Researchers found the work of rehabbers can have long-lasting benefits

When wildlife biologist John Goodell was investigating raptor deaths, he went to the people on the front lines. At Blue Mountain Wildlife, a rehabilitation facility in Pendleton, Oregon, executive director Lynn Tompkins and her team had been treating a growing number of hawks, eagles and owls for lead poisoning, as well as more typical injuries from run-ins with cars, cats and windowpanes.

The center was far busier than Goodell imagined. When he asked Tomkins for the numbers of raptors they had treated, she replied with a spreadsheet listing thousands of birds.

“This one rehab center was treating up to 600 raptors a year in this one town in Oregon,” said Goodell. Now the executive director at The Archives of Falconry, he was natural history curator of the High Desert Museum near Bend, Oregon, at the time.

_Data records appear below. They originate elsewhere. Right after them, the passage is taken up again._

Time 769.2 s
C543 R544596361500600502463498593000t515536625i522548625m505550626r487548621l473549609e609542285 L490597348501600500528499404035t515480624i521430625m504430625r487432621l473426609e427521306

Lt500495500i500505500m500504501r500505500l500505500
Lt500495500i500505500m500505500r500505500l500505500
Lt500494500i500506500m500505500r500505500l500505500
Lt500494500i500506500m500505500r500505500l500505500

If that was typical, facilities across the Pacific Northwest must be treating tens of thousands of birds, he realized. Across the U.S., the numbers must be even more dramatic.

“This big lightbulb went off,” he said. Rehabilitation—a sector of wildlife work that he, like many of his colleagues, had written off as feel-good work with little ecological benefit—may have far greater consequences than he thought.

“Is this a blind spot of wildlife professionals? We tend to have a dismissive attitude toward addressing individual animal welfare,” he said.

Lynn Tompkins, executive director of Blue Mountain Wildlife, tends to an injured snowy owl (Bubo scandiacus). Credit: Blue Mountain Wildlife

Surviving in the wild

In a study published recently in Wildlife Biology, Goodell and his colleagues—at least some of whom shared his skepticism toward wildlife rehabilitation—took a closer look. They studied bird banding data for 17 raptor species, including golden eagles (Aquila chrysaetos), bald eagles (Haliaeetus leucocephalus) and several hawk and owl species, and looked at data from 24 wildlife rehab centers across the U.S. For most raptor species, they found, birds released after rehabilitation were about as likely to survive as wild birds.

Those released birds can have even broader impacts on the population. Back in the wild, the birds mate and breed, raising hatchlings that grow up to mate and breed, too. When the researchers modeled the effects, they found most species would see at least some population-level benefits from returning raptors to the wild. That was especially true for long-lived, slow-to-reproduce species like golden eagles.

“Honestly, it was kind of surprising,” said TWS member Christian Hagen, a researcher at Oregon State University’s Department of Fisheries, Wildlife and Conservation Sciences and the paper’s lead author. “These weren’t huge additions, but for long-lived species, like a golden eagle, if you add half a percent back to the population and you continue to do that over time, it can become exponential growth. That was super-exciting.”

An injured bald eagle receives treatment at Blue Mountain Wildlife. Credit: Blue Mountain Wildlife

While wildlife biologists and rehabbers both deal with wildlife, they can see the species they work with in very different ways. Rehabbers treat the sick and injured animals that show up at their clinics—usually from human causes—in hopes they can return them to the wild.

“My hope was that what we were doing was significant—at least for that one bird, anyway,” Tompkins said.

Wildlife biologists, on the other hand, tend to look at population-level effects without getting caught up in the plight of individuals in the rough-and-tumble natural world. For them, rehab work can seem like a waste of time.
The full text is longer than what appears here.